Berührende Füße und direkte Freiheit

Ayurveda und die Entdeckung der Ganzheit - vierte Woche

erstellt am: 01.05.2014 | Kategorie: Live Blog

ayurveda-ganzheit-indienIch bin zwar schon lange wieder aus Indien zurück und das Ganze liegt irgendwie schon so weit zurück, aber es ist schön mich doch wieder mit dieser Zeit zu beschäftigen und diese Berichte zu unserem Sanjeevani Retreat in Indien zu vervollständigen. Immer wenn mich jemand fragt, wie es denn in Indien war, dann kommt erst mal ein tiefes „AAhhhhh“ aus mir und wenn ich dann nach Worten suche, dann finde ich meist nicht viele. Ich muss dann einfach immer wieder betonen, dass es unbeschreiblich war. Manchmal behaupte ich sogar, dass es der schönste Kurs war, den ich bis jetzt erleben durfte. Wer weiß, was noch kommt und wie es nächstes Mal wohl sein wird. Jetzt aber zum Bericht.

fuss-massage-ayurvedaDie Vierte Woche war hauptsächlich der Fußdruckmassage gewidmet, d.h. einer Massage, die mit den Füssen ausgeführt wird. Ich war so berührt von der Gruppe, als ich sah, wie tief achtsame Berührung, Achtsamkeitsmassage und einfach die Präsenz in jedem einzelnen integriert waren. Nachdem Gopi den ersten Teil der Massage vorführte, dachte ich mir erst, dass es erst mal einige Zeit brauchen würde, bis jeder ein Gefühl für die Bewegungen mit den Füßen bekam, dass es ein rumprobieren wird, bis ein paar Abläufe eingespeichert sind. Erstaunt und ganz berührt musste ich zusehen, wie jeder einzelne ganz natürlich in eine achtsame Präsenz fand und schon beim ersten Versuch eine wunderschöne Massage gab, als ob er das schon immer machen würde. Da erkannte ich nochmal mehr, welches Potenzial in Achtsamkeit, Wahrnehmung und Präsenz auch in Bezug auf Lernprozesse steckt. Sobald du ganz in den Körper findest und in diese Stille in der Gegenwart eintauchst, geht plötzlich alles viel leichter von der Hand, oder in diesem Fall leichter vom Fuß.

Auch die Erfahrungen im Empfangen dieser Massage waren sehr erstaunlich. Diese Massage scheint wirklich nochmal mehr in die Erfahrung der geerdeten Körperlichkeit zu führen. Teilnehmer berichteten von einer intensiven Präsenz im Körper und einer Verbindung zur Erde, die wie eine starke Verankerung in der Gegenwart erschien.
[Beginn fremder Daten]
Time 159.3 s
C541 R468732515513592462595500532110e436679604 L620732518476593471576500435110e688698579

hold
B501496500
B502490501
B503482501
Zudem war es sehr erstaunlich welch neuer liebevoller Bezug die Teilnehmer zu ihren Füßen bekamen. Die Füße wurden plötzlich als wundervolles Körperteil wahrgenommen und als Geschenk gesehen. Man kann sich so eine Massage erst gar nicht vorstellen. Der Verstand erschafft sofort Vorstellung wie „da werde ich ja mit Füßen getreten!“ oder „es erscheint so respektlos, wenn ich jemanden mit den Füßen massieren soll!“. Aber in der direkten Erfahrung, fallen die Vorstellung weg und man merkt erst wie viel Respekt und Liebe unsere Füße vermitteln können. Unglaublich! Auch wie kreativ man mit den Füßen sein kann, wurde mehr und mehr entdeckt und die Teilnehmer waren selbst erstaunt von den Möglichkeiten solch einer außergewöhnlichen Massage.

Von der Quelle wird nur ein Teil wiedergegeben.